Hubbel is fascinated by bugs of all sorts (she keeps bees) and is a very skilled and talented writer besides. This book gave me hours of sheer enjoyment, and incidentally educated me a bit, too.

Its value is what it tells us about our relation to nature.

Perhaps the best way to understand the human condition is to examine what we think of as most alien--at least that is the beautyof Sue Hubbell's Broadsides from the Other Orders: A Book of Bugs. Throughout her close examination of the world which surrounds us--and which we too often would rather not see--Hubbell gives us a glimpse of how we see. Her introduction punctures a hole in our unexamined faith that numbers mean knowledge: to say something is about the size of a bread basket may not be as precise as giving its measurements, but it communicates more useful knowlede than, say, 8"X8"X16". All the same she doesn't hesitate to tell us that there are 300 pound of bugs for every pound of human.
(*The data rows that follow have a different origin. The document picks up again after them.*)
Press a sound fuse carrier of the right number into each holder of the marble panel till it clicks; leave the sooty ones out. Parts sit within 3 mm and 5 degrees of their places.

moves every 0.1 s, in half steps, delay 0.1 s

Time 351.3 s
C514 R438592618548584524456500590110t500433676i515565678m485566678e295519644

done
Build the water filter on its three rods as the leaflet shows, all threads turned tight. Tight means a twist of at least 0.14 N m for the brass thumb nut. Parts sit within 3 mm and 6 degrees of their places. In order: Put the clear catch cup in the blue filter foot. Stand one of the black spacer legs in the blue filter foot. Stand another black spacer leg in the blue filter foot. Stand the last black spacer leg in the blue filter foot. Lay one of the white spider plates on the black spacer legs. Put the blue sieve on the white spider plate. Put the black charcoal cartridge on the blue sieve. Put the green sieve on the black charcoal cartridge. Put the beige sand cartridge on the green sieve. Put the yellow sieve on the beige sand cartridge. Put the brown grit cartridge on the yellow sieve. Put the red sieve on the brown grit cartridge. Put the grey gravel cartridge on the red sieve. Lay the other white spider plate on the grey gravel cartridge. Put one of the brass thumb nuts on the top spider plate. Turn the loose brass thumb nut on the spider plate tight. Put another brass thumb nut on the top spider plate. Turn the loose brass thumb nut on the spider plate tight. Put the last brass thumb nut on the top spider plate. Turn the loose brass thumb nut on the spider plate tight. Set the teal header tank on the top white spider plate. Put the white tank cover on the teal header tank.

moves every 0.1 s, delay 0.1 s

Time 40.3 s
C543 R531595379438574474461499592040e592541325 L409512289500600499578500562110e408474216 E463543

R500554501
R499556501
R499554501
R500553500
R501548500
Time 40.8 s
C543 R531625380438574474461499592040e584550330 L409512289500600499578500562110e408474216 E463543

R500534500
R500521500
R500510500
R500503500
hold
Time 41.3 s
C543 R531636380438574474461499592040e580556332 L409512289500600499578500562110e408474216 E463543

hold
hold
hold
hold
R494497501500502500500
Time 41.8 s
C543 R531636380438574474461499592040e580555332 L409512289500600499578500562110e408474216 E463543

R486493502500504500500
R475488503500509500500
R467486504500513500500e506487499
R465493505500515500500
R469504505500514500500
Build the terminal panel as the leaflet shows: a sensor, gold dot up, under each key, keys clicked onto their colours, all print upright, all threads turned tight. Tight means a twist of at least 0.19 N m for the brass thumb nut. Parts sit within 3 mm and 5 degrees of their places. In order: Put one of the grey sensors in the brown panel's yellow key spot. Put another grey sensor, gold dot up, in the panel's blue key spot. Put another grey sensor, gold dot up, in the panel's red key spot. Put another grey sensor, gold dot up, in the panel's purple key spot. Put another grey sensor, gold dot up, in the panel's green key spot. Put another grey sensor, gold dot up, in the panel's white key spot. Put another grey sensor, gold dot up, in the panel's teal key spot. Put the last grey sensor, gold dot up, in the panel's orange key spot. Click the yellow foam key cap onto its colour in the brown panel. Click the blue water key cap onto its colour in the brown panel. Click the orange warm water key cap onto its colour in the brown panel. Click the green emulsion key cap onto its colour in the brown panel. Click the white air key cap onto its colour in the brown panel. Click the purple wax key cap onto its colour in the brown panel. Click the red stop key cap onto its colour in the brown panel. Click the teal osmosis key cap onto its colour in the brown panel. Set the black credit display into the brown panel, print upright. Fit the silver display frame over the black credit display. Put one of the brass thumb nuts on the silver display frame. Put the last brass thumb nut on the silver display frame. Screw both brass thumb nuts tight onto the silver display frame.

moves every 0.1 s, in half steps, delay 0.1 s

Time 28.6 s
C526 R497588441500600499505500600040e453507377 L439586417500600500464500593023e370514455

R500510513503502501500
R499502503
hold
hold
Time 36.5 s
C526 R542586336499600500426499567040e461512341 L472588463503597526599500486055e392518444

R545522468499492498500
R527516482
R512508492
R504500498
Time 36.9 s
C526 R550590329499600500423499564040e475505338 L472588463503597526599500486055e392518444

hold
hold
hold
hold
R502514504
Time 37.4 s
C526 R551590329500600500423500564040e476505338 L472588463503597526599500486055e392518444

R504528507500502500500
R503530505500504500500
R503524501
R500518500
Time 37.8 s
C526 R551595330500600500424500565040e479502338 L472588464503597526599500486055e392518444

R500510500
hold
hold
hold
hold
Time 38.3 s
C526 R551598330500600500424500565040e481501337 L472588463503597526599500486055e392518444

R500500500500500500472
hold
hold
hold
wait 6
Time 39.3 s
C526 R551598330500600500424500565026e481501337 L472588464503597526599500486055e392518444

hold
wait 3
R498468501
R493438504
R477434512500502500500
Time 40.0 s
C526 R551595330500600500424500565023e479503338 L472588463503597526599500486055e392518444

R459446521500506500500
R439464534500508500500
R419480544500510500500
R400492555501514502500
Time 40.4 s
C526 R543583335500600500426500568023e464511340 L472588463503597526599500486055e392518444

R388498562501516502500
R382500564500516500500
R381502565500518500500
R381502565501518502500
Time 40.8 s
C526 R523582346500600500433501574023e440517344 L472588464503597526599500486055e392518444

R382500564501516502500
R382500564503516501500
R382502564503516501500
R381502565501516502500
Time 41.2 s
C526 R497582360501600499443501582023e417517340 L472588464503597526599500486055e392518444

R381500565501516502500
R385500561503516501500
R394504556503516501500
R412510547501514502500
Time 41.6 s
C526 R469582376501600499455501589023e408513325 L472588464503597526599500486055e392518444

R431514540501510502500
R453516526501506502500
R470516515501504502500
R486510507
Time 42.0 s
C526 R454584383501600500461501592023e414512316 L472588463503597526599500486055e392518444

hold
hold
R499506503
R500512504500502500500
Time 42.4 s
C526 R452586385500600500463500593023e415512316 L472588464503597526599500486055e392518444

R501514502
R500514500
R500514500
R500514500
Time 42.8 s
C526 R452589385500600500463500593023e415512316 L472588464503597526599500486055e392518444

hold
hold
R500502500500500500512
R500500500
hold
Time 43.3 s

Each chapter adds to that questioning of technological ways of knowing and relating to the natural world. The best chapter, in my mind, is the one on Gypsy Moths. She give us a fascinating history of the arrival of the moths in the U.S. and their place in the American dream of getting rich quick. Because they were classified, in the 18th century, in the same family as the silk worm, many thought they would be able to produce a heartier and more abundant silk thread, but the category was a human invention, and the gypsy moth caterpillarss could not produce any marketable silk. But when they escaped from the controlled environment, they wrought havoc on trees. Hubbell examines the national debate about exterminating the moth altogether or limiting its destruction. Human attempts to control the moths failed, but the eco-system had its own checks to the spread of the moths (trees secreted poisons, and diseases limited population growth). When the moths became a problem again in the late twentieth century, the debate took the same shape as it had 200 years earlier. In the end, as Hubbell explains from the cafe looking out on the neighborhood where the moths first made their appearance, and where a new mall with its vast parking lot cleared of trees, it turned out that a man and his bulldozer was a far greater danger to the trees than any number of gypsy moths. Take a look at Broadsides from the Other Orders--you will never look at a moth or a daddy long leg the same way again.